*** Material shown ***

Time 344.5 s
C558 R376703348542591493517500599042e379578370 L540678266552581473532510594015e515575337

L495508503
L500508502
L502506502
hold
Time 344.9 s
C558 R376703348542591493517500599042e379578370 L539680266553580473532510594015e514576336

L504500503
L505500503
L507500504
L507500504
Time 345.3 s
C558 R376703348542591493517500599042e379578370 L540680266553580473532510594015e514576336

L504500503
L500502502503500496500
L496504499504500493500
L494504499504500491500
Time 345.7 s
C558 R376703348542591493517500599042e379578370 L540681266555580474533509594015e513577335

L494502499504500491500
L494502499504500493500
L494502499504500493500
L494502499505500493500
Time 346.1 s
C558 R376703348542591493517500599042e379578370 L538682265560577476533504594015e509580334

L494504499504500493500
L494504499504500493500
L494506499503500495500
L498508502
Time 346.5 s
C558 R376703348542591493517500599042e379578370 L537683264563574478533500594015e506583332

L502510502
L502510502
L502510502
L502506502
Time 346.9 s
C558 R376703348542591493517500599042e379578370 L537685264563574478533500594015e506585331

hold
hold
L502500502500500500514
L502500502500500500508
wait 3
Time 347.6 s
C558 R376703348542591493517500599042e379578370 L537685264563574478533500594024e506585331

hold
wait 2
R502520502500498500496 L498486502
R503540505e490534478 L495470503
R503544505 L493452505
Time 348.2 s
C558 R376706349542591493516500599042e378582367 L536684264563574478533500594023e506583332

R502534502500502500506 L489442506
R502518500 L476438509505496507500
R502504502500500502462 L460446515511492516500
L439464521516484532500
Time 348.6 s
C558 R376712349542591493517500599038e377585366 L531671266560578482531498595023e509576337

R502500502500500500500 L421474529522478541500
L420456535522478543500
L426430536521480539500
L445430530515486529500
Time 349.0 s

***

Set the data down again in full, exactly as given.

Time 344.5 s
C558 R376703348542591493517500599042e379578370 L540678266552581473532510594015e515575337

L495508503
L500508502
L502506502
hold
Time 344.9 s
C558 R376703348542591493517500599042e379578370 L539680266553580473532510594015e514576336

L504500503
L505500503
L507500504
L507500504
Time 345.3 s
C558 R376703348542591493517500599042e379578370 L540680266553580473532510594015e514576336

L504500503
L500502502503500496500
L496504499504500493500
L494504499504500491500
Time 345.7 s
C558 R376703348542591493517500599042e379578370 L540681266555580474533509594015e513577335

L494502499504500491500
L494502499504500493500
L494502499504500493500
L494502499505500493500
Time 346.1 s
C558 R376703348542591493517500599042e379578370 L538682265560577476533504594015e509580334

L494504499504500493500
L494504499504500493500
L494506499503500495500
L498508502
Time 346.5 s
C558 R376703348542591493517500599042e379578370 L537683264563574478533500594015e506583332

L502510502
L502510502
L502510502
L502506502
Time 346.9 s
C558 R376703348542591493517500599042e379578370 L537685264563574478533500594015e506585331

hold
hold
L502500502500500500514
L502500502500500500508
wait 3
Time 347.6 s
C558 R376703348542591493517500599042e379578370 L537685264563574478533500594024e506585331

hold
wait 2
R502520502500498500496 L498486502
R503540505e490534478 L495470503
R503544505 L493452505
Time 348.2 s
C558 R376706349542591493516500599042e378582367 L536684264563574478533500594023e506583332

R502534502500502500506 L489442506
R502518500 L476438509505496507500
R502504502500500502462 L460446515511492516500
L439464521516484532500
Time 348.6 s
C558 R376712349542591493517500599038e377585366 L531671266560578482531498595023e509576337

R502500502500500500500 L421474529522478541500
L420456535522478543500
L426430536521480539500
L445430530515486529500
Time 349.0 s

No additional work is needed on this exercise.